États-Unis – 1988 – de Anthony Hickox

Avec : Zach Galligan, Joe Baker, Deborah Foreman, Michelle Johnson, David Warner, Miles O’Keeffe, Patrick Macnee…

Le Comte Dracula, la créature de Frankenstein, le loup-garou, la momie, et bien d’autres… En voilà des icônes sacrées unanimement adulées par de nombreux amateurs de cinéma d’épouvante. Lancés au début des années 30 par les Studios Universal par le biais, notamment, du DRACULA de Tod Browning et de FRANKENSTEIN version James Whales, ces personnages cultes connaîtront au fil des ans un 18072009122515263615814378 dans Retour vers les 80'stel succès que les scénaristes vont finir, certes pas toujours avec une finesse extrême, par les faire se rencontrer dans parfois d’improbables récits. Pour la plus grande joie des fans de ces monstres intemporels, penchons-nous un instant sur un hommage aussi respectueux, qu’il n’est maîtrisé, via une visite pas tout à fait comme les autres dans un musée de cire un peu plus dangereux que le Grévin parisien (quoique, la statue de Kev Adams c’est flippant quand même…), avec le génial WAXWORK…

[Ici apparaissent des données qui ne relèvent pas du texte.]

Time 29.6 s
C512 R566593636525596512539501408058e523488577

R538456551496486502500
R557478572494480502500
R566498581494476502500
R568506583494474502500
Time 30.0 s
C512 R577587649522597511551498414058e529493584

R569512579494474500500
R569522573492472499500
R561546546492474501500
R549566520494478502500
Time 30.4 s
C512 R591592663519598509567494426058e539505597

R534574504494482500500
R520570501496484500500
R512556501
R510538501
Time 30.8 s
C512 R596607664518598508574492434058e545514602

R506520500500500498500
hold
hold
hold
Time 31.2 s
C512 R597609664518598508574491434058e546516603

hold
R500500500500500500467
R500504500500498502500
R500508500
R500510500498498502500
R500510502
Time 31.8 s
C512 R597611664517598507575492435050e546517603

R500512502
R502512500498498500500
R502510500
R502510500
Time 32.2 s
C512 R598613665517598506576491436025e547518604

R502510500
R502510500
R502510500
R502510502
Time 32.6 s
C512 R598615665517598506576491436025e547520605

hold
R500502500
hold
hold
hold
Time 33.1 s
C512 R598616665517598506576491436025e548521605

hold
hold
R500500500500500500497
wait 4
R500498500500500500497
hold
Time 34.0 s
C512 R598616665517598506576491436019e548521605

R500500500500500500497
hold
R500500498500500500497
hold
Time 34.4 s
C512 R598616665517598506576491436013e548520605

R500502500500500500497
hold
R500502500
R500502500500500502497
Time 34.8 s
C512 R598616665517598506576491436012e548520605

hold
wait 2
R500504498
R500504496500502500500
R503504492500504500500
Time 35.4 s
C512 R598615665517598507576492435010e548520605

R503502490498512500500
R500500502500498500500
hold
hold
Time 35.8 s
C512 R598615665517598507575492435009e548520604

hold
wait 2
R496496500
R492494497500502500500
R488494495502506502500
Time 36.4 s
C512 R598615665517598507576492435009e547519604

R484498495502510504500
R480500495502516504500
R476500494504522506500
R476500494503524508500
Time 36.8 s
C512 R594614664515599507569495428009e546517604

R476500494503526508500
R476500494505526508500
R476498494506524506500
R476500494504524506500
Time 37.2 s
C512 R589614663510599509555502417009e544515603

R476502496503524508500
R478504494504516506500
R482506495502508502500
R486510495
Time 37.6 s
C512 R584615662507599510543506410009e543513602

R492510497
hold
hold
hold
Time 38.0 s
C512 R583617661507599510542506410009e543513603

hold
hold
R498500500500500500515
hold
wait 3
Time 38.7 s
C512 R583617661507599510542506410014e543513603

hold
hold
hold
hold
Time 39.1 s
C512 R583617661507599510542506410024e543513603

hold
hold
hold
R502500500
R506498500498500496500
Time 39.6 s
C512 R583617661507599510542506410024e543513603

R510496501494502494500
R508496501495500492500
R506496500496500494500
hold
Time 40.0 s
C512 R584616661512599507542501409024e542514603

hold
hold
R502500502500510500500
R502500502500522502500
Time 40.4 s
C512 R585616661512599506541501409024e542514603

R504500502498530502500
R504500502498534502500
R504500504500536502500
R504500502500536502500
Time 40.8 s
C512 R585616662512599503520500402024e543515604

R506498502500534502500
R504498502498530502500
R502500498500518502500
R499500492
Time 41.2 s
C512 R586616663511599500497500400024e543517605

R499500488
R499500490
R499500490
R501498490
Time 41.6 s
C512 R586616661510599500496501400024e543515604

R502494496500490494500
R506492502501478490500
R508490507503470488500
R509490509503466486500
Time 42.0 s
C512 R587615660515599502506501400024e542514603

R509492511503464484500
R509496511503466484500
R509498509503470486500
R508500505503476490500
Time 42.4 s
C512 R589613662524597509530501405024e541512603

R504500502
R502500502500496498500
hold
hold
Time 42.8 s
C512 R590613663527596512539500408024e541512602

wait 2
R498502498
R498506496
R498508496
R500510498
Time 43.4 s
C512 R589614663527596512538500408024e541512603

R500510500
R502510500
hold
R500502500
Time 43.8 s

Mis en scène par Anthony Hickox, dont le paternel n’est autre que Douglas Hickox, réalisateur pour ne citer que celui-ci de THÉÂTRE DE SANG avec Vincent Price, WAXWORK est le premier passage derrière la caméra pour le jeune anglais alors âgé de 24 ans. Issu d’une famille baignant dans le 7ème art, en plus de la profession de son père, sa mère Anne V. Coates est monteuse, Anthony fait rapidement figure de petit prodige au futur très prometteur. Ces promesses vont être en partie tenues dans les quelques années qui suivront la sortie de la péloche dont nous allons nous intéresser de plus près. En effet, avant de tomber en désuétude au crépuscule de la décennie 90, Anthony Hickox nous aura tout de même gratifié d’un sympathique SUNDOWN : LA GUERRE DES VAMPIRES, d’un amusant WAXWORK 2 et d’un excellent HELLRAISER 3. Pas mal quand même…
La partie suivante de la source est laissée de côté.